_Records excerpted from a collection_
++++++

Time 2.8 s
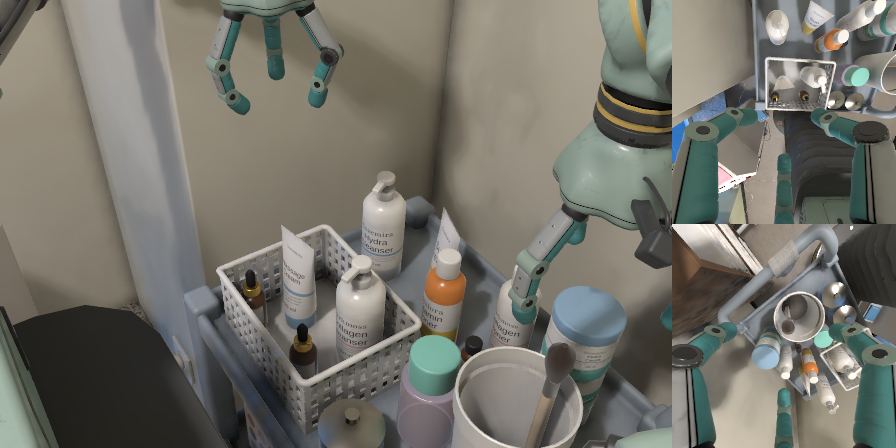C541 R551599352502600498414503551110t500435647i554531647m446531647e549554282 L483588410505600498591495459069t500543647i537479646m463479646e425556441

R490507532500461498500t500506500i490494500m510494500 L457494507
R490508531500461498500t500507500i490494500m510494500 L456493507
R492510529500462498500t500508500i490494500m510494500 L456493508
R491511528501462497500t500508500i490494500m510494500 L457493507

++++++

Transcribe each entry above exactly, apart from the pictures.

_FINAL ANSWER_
Time 2.8 s
C541 R551599352502600498414503551110t500435647i554531647m446531647e549554282 L483588410505600498591495459069t500543647i537479646m463479646e425556441

R490507532500461498500t500506500i490494500m510494500 L457494507
R490508531500461498500t500507500i490494500m510494500 L456493507
R492510529500462498500t500508500i490494500m510494500 L456493508
R491511528501462497500t500508500i490494500m510494500 L457493507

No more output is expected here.